OpenELM-270M-Instruct
Property | Value |
---|---|
Parameter Count | 272M |
Model Type | Instruction-tuned Language Model |
License | Apple Sample Code License |
Paper | arXiv:2404.14619 |
Tensor Type | BF16 |
What is OpenELM-270M-Instruct?
OpenELM-270M-Instruct is part of Apple's OpenELM family of efficient language models. This instruction-tuned variant contains 272 million parameters and implements a novel layer-wise scaling strategy for optimal parameter allocation. The model was trained on a diverse dataset of approximately 1.8 trillion tokens, including RefinedWeb, PILE, RedPajama, and Dolma v1.6.
Implementation Details
The model utilizes the Transformers architecture with several key optimizations. It's implemented using BF16 precision and requires a Hugging Face access token for usage. The model supports various generation strategies including lookup token speculative generation and model-wise speculative generation with assistive models.

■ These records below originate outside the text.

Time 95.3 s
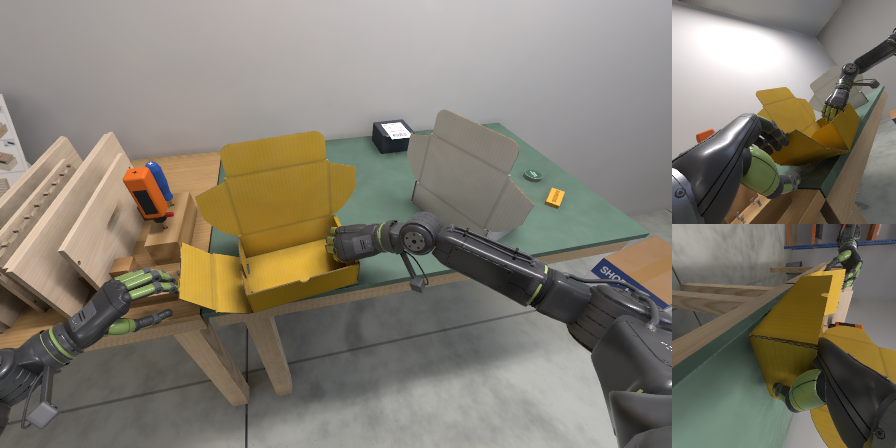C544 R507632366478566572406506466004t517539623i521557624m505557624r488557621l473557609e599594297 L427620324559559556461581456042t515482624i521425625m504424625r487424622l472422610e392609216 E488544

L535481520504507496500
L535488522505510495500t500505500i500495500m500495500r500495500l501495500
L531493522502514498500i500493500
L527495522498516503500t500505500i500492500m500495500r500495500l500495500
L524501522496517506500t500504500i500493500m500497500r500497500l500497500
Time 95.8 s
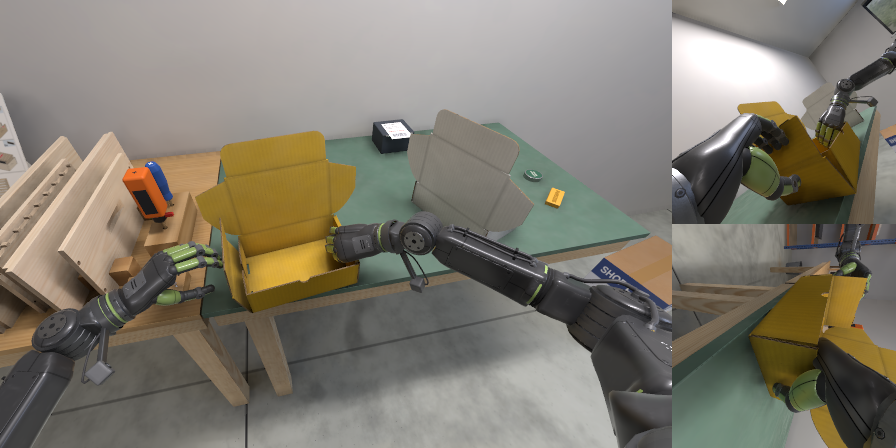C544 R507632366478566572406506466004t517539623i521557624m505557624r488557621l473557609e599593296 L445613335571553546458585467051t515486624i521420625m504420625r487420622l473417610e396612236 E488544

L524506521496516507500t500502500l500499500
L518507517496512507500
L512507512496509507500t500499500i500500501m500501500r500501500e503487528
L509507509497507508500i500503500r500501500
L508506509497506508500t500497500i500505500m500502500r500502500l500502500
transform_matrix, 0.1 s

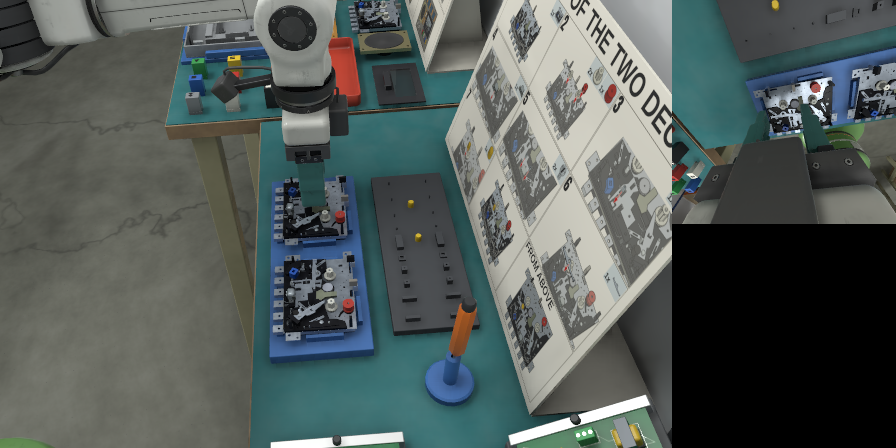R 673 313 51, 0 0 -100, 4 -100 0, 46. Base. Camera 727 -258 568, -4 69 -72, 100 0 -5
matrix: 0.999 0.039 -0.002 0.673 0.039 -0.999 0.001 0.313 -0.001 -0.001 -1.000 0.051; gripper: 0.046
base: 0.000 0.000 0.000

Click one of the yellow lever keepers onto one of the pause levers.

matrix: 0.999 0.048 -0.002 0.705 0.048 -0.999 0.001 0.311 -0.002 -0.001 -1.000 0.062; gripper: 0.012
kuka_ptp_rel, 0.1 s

- Efficient layer-wise parameter scaling
- Instruction-tuned architecture
- Support for speculative generation
- Built on CoreNet library
Core Capabilities
- Strong zero-shot performance across multiple benchmarks (55.11% average)
- Improved performance on ARC-c (30.55%) and HellaSwag (52.07%)
- Enhanced instruction following capabilities
- Efficient text generation with customizable parameters
Frequently Asked Questions
Q: What makes this model unique?
OpenELM-270M-Instruct stands out for its efficient parameter allocation strategy and strong performance despite its relatively small size. The model achieves competitive results on various benchmarks while maintaining a compact architecture.
Q: What are the recommended use cases?
The model is well-suited for general text generation tasks, especially those requiring instruction following. It performs particularly well in zero-shot scenarios and can be effectively used for tasks like question answering, text completion, and general language understanding.